Exocytosis Overview

Definition of Exocytosis
  - Exocytosis is the process by which a secretory vesicle or granule discharges its contents after fusing with the plasma membrane (PM).
  - Triggers for this process include an increase in the concentration of calcium ions [Ca2+].
  - The mechanism involves contacts between the vesicle and the plasma membranes, leading to the formation of a fusion pore.
  - Upon fusion, the luminal part of the vesicle membrane becomes the outer surface of the plasma membrane, while the cytosolic portion becomes part of the inner surface of the plasma membrane.

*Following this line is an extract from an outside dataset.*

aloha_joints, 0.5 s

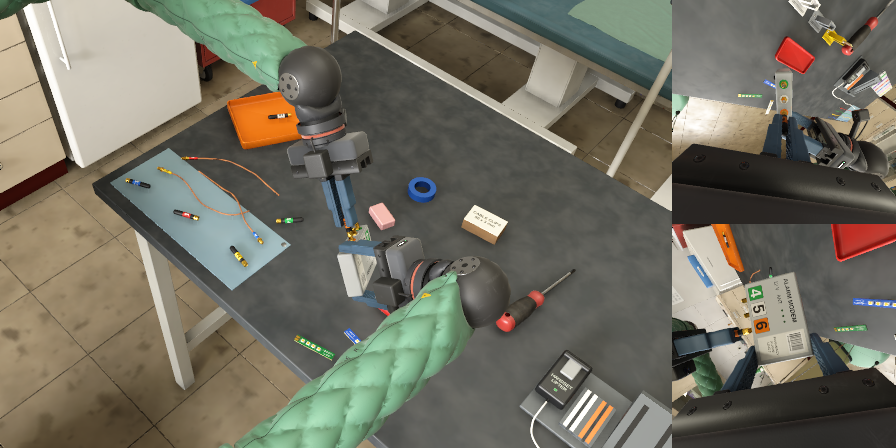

Release of Various Substances
  - Plasma cells release antibodies.
  - Fibroblasts release collagens.
  - Neurons secrete neurotransmitters.
  - T-cells produce perforin and granzyme.
  - Platelets release clotting factors.
  - Basophils secrete histamine.
  - β-cells produce insulin.

Key Molecules Involved:
  - Rab Proteins: Rab is a family of small GTPases involved in vesicle trafficking.
  - SNARE Complex: Composed of various proteins that mediate the fusion of membranes, specifically:
    - v-SNARE: Synaptobrevin (VAMP)
    - t-SNARE: Syntaxin, SNAP-25
  - Calcium Sensors: Include Synaptotagmin, which binds calcium and catalyzes vesicle fusion.
  - SM Proteins: Include Sec1/Munc18 which play a supportive role in SNARE complex assembly.
  - Other Proteins: Rab3, Rabphilin, Rho/Rac/Cdc42, Csp, RIM, NSF, Calmodulin, Arf, complexins, and synapsins.

Trigger Requirement:
- Regulated secretion requires a specific trigger for release, which differs based on cell type.
Storage of Secretory Products:
- Secretory products in regulated secretion are stored within larger secretory granules.
- In contrast, constitutive secretion involves smaller secretory vesicles.
Duration in Cytoplasm:
- Secretory products in regulated secretion remain in the cytoplasm longer compared to those in constitutive secretion.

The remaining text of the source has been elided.